Shahbida is one of just 10% of about 600 girls who use sanitary napkins in two schools in Telangana’s Shamshabad district, according to a survey conducted by NGO Anarghya Foundation in July.

The supply of sanitary napkins announced by Telangana Education Minister Kadiyam Srihari in November 2015, free of cost to girls studying government institutions doesn’t seem to have reached her. The scheme was aimed at around 3 lakh girls studying in Classes VII to XII in over 3,000 government educational institutions.  

In the absence of affordable sanitary napkins, most girls, like 14-year old Fatima* use cloth as the ones available in the market are too expensive. Moreover, Fatima too hesitates at the thought of buying sanitary napkins from a male shopkeeper.

The day The News Minute visited her school, Fatima sat with her best friend on the school corridor, while her other friends played in the ground.

Since she hit puberty last year, Fatima has skipped school during the first couple of days of her period. Each time, she has to make up for the missed classes. “I become very conscious, because the red stain is very clear in the uniform,” she says, looking up from her notebook. Her school has a green and white uniform.

Headmistress Sandhya, says that nearly 10% girls have dropped out this year after hitting puberty. “But even those who are still enrolled miss classes during their period. Some of them just attend half the classes in a day and leave,” she adds.

When she does attend school during her period, Fatima often goes home to change the cloth. She washes the used strips of cloth and dries it inside her room so that no male members of her family see it. “If I run out of my own strips of cloth, I borrow my mothers’.” 




Most of the interactions with the girls occurred in a room where the girls spoke relatively freely, after some amount of coaxing. But one 15-year-old girl, Mehar, came up to this reporter separately, and said that she uses socks filled with sand, as a sanitary napkin during her period. Such instances appear to be rare.

But regardless of the type of material they used to absorb blood, many girls complained of symptoms that could suggest that they had vaginal infections (burning sensation, rashes, foul smell or discharge), or a urinary tract infection (UTI).

“I get rashes after my period, and a burning sensation while passing urine after my period days.
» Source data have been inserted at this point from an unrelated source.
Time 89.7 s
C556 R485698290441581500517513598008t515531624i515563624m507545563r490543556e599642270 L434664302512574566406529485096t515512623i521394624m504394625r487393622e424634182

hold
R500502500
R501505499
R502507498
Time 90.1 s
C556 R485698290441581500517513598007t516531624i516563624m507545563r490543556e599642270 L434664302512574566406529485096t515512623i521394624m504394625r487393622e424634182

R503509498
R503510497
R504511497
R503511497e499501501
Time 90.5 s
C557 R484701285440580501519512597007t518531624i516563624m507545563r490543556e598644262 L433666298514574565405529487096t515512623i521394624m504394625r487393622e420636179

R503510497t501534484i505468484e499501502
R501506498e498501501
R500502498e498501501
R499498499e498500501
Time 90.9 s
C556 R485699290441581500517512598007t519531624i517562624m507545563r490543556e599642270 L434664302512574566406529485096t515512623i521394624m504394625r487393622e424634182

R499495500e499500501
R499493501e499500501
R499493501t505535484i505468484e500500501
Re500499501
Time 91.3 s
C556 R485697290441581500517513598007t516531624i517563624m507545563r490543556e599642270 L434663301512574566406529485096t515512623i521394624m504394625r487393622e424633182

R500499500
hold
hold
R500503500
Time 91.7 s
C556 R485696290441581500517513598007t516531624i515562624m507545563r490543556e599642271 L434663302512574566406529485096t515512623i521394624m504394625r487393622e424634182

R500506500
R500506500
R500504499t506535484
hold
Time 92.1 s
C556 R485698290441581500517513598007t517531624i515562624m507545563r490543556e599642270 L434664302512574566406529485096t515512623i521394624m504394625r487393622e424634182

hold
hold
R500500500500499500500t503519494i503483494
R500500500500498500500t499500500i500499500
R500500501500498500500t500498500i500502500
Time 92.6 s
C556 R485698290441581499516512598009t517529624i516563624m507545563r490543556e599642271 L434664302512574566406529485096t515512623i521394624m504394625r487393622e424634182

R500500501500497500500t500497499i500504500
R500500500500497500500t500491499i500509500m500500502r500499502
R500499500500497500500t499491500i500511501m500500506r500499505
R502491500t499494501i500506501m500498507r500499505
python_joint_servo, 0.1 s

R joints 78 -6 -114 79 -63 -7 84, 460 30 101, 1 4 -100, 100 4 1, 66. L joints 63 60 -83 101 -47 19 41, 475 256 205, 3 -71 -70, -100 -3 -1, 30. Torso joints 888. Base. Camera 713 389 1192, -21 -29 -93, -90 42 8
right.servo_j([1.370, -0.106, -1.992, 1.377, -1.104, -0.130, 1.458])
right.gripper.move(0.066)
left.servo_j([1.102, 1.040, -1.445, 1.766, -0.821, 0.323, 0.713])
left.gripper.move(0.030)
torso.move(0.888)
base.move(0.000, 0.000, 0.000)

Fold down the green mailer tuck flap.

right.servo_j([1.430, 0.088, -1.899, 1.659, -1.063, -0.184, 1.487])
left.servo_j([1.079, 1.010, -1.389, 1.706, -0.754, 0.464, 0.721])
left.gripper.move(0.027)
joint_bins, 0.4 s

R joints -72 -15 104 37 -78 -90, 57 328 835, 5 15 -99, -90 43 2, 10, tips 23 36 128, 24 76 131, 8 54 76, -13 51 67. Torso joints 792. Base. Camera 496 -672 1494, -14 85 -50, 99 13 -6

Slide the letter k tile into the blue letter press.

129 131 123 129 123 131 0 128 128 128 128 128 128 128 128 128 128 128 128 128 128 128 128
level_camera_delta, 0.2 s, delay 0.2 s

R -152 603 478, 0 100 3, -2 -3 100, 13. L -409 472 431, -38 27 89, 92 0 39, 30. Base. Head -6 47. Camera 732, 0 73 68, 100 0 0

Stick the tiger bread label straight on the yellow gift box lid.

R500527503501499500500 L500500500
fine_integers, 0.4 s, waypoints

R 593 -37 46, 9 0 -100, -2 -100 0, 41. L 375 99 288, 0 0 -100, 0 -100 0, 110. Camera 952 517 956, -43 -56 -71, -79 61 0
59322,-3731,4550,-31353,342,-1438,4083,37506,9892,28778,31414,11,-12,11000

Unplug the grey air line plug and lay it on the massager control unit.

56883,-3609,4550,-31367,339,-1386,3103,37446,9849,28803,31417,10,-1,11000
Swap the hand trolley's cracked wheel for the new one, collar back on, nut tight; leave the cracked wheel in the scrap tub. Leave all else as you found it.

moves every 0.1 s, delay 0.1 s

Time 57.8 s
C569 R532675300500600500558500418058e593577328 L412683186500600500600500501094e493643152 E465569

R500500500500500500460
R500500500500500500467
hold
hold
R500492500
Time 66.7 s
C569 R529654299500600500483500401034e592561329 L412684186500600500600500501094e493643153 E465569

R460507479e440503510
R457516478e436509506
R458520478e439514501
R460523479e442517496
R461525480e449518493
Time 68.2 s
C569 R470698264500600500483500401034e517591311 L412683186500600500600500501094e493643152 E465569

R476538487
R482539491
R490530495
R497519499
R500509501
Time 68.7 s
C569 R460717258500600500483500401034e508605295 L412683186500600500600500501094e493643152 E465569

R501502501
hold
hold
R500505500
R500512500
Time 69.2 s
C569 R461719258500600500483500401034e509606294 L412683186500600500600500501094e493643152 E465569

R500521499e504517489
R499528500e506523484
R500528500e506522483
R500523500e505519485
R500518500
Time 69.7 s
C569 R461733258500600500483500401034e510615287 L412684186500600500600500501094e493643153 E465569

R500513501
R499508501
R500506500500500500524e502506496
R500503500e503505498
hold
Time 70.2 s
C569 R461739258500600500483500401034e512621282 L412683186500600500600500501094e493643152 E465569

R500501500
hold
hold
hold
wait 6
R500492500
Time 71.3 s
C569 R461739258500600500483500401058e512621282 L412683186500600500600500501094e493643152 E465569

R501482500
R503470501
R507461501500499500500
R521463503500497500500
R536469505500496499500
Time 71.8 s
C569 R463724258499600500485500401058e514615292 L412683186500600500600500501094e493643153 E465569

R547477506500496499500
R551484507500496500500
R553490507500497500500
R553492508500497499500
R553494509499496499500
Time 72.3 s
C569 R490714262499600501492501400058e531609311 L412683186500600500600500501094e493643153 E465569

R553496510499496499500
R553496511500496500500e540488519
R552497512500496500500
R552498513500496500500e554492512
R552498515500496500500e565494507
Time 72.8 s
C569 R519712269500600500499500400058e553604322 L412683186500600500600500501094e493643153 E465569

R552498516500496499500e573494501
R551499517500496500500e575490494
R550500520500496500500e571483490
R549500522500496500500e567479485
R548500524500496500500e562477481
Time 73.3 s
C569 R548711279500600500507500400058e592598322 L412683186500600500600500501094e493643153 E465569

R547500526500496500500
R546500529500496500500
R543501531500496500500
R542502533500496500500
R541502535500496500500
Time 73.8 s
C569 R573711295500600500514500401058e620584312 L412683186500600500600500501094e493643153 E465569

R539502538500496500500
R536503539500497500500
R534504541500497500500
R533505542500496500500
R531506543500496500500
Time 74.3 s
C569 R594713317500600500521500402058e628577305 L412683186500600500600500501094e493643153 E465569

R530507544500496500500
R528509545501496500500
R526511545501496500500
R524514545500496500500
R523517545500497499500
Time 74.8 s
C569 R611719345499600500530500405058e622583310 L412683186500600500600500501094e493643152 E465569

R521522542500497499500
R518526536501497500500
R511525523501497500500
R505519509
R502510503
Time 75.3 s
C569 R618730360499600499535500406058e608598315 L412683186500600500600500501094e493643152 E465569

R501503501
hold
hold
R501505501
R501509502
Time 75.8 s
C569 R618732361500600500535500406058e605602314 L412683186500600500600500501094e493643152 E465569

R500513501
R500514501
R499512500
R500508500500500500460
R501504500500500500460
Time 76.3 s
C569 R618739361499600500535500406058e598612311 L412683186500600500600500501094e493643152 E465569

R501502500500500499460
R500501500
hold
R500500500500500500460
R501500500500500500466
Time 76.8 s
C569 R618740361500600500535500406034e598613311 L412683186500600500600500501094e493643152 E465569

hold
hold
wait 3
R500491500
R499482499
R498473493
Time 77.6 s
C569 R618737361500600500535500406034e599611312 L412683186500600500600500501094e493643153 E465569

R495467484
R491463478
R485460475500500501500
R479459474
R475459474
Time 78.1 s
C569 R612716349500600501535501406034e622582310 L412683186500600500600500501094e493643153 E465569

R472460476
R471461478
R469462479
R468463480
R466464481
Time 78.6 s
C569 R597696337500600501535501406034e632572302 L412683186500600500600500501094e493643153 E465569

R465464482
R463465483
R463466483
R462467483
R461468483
Sometimes, the stomach (abdominal) pain is unbearable, so I usually don’t come to school on the day I get my period,” says Seham. 

During the medical camp that Anarghgya conducted in July, the NGO found that a large number of girls had similar symptoms, and that not much has changed in the months since. While poor hygiene during the period is part of the problem, the lack of functioning toilets is also to blame for the symptoms experienced by the girls.

“The girls would never use the toilets in the school, because most of them were damaged. Also, there was no barrier between the boys toilet and girls toilet,” says Harika, founder of Anarghya. The NGO recently renovated the toilets and constructed a wall between boy’s and girl’s toilet, which now gives them some privacy. 

The overall situation is not just limited to Shamshabad, but across the state, says Malini Gopalakrishnan of NGO Voice4girls. She says that when they started working in Telangana in 2012, there was no menstrual health hygiene to speak of. Even today, a large number of girls in the state use cloth, she claims.

 Chief Program Officer in the Department of Health and Family Welfare Srinivas Rao told The News Minute that the state government was providing sanitary napkins to girls at Rs 6 for a packet in Mahbubnagar Adilabad and Nazamabad districts. He said that in two years' time, it would be rolled out across the state.